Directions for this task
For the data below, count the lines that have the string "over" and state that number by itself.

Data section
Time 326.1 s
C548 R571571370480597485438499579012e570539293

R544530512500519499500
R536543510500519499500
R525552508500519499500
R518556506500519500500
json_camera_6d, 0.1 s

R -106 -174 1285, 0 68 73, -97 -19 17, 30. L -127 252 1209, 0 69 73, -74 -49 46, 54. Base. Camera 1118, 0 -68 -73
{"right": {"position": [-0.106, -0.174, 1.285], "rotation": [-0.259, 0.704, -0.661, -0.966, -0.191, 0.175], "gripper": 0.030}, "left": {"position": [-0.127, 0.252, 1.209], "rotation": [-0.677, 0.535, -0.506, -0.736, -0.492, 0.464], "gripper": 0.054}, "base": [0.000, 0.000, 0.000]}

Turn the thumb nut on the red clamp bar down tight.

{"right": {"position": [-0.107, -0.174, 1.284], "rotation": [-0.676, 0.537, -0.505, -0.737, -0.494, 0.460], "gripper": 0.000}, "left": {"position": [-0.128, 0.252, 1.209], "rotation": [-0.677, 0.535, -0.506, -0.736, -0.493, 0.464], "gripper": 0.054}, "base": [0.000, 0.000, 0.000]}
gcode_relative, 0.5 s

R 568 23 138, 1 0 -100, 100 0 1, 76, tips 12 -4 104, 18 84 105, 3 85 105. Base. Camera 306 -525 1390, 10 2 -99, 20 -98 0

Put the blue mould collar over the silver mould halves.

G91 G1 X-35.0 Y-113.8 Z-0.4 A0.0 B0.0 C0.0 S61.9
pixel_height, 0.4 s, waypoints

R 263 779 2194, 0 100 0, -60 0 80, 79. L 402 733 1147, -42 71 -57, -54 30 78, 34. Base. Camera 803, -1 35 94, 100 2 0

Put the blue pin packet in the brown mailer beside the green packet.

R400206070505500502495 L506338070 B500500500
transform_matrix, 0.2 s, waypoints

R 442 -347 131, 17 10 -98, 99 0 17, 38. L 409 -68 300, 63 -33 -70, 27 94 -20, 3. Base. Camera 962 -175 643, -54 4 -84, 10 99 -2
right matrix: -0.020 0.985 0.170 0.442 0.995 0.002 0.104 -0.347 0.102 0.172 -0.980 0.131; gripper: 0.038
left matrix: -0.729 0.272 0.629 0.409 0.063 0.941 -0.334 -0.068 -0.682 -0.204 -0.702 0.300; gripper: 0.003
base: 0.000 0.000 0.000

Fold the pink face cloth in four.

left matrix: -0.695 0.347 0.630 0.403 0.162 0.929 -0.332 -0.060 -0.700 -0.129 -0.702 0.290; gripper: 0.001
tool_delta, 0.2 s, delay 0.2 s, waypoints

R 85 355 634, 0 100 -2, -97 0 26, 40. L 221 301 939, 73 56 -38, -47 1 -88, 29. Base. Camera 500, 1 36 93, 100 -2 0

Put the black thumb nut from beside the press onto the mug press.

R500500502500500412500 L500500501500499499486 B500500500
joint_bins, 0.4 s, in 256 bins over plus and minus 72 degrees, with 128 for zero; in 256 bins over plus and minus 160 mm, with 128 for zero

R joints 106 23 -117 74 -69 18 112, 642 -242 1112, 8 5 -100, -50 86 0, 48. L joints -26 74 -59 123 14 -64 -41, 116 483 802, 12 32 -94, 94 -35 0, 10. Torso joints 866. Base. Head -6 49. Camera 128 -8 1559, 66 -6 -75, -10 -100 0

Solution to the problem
2